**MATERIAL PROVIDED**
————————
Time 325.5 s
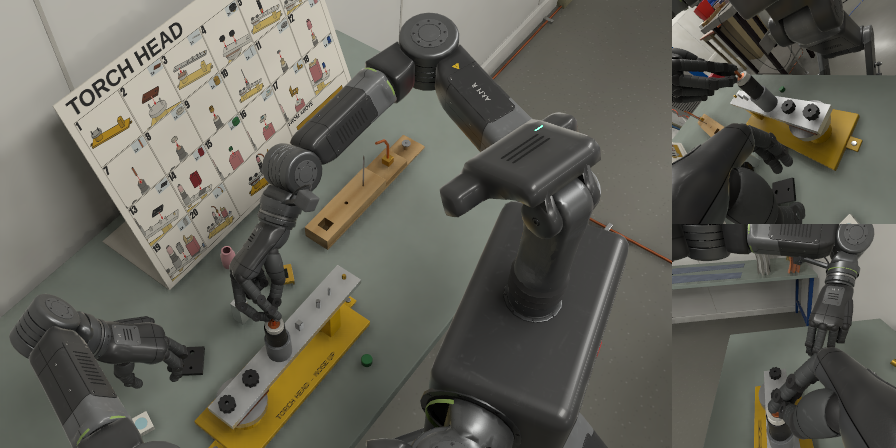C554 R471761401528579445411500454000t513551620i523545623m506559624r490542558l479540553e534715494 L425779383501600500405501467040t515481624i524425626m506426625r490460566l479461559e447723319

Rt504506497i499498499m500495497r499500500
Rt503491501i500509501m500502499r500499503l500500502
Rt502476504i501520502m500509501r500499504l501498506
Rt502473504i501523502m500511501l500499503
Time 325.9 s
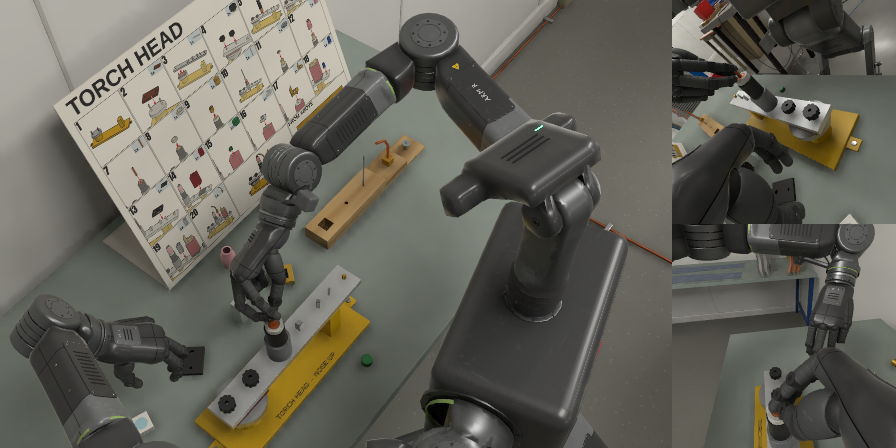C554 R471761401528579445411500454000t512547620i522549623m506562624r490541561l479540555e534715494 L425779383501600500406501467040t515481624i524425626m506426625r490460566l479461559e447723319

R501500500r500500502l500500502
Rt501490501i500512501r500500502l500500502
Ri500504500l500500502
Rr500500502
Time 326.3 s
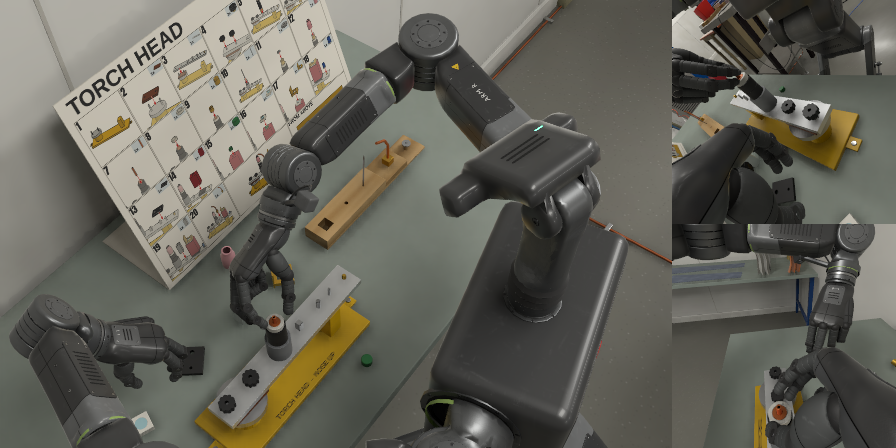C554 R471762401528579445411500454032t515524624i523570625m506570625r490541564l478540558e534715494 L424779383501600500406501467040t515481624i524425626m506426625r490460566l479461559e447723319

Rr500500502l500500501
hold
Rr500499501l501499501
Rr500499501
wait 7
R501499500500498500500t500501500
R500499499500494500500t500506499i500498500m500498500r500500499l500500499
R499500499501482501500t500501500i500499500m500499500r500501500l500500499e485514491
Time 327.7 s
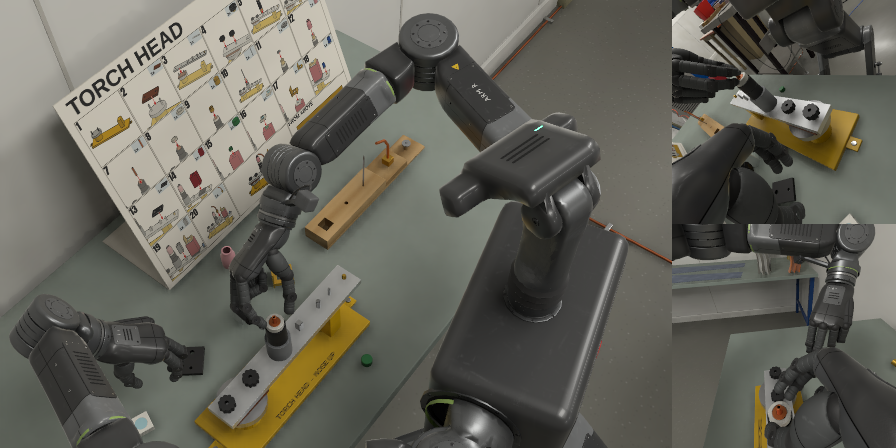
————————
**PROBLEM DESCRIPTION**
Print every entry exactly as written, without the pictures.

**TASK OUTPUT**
Time 325.5 s
C554 R471761401528579445411500454000t513551620i523545623m506559624r490542558l479540553e534715494 L425779383501600500405501467040t515481624i524425626m506426625r490460566l479461559e447723319

Rt504506497i499498499m500495497r499500500
Rt503491501i500509501m500502499r500499503l500500502
Rt502476504i501520502m500509501r500499504l501498506
Rt502473504i501523502m500511501l500499503
Time 325.9 s
C554 R471761401528579445411500454000t512547620i522549623m506562624r490541561l479540555e534715494 L425779383501600500406501467040t515481624i524425626m506426625r490460566l479461559e447723319

R501500500r500500502l500500502
Rt501490501i500512501r500500502l500500502
Ri500504500l500500502
Rr500500502
Time 326.3 s
C554 R471762401528579445411500454032t515524624i523570625m506570625r490541564l478540558e534715494 L424779383501600500406501467040t515481624i524425626m506426625r490460566l479461559e447723319

Rr500500502l500500501
hold
Rr500499501l501499501
Rr500499501
wait 7
R501499500500498500500t500501500
R500499499500494500500t500506499i500498500m500498500r500500499l500500499
R499500499501482501500t500501500i500499500m500499500r500501500l500500499e485514491
Time 327.7 s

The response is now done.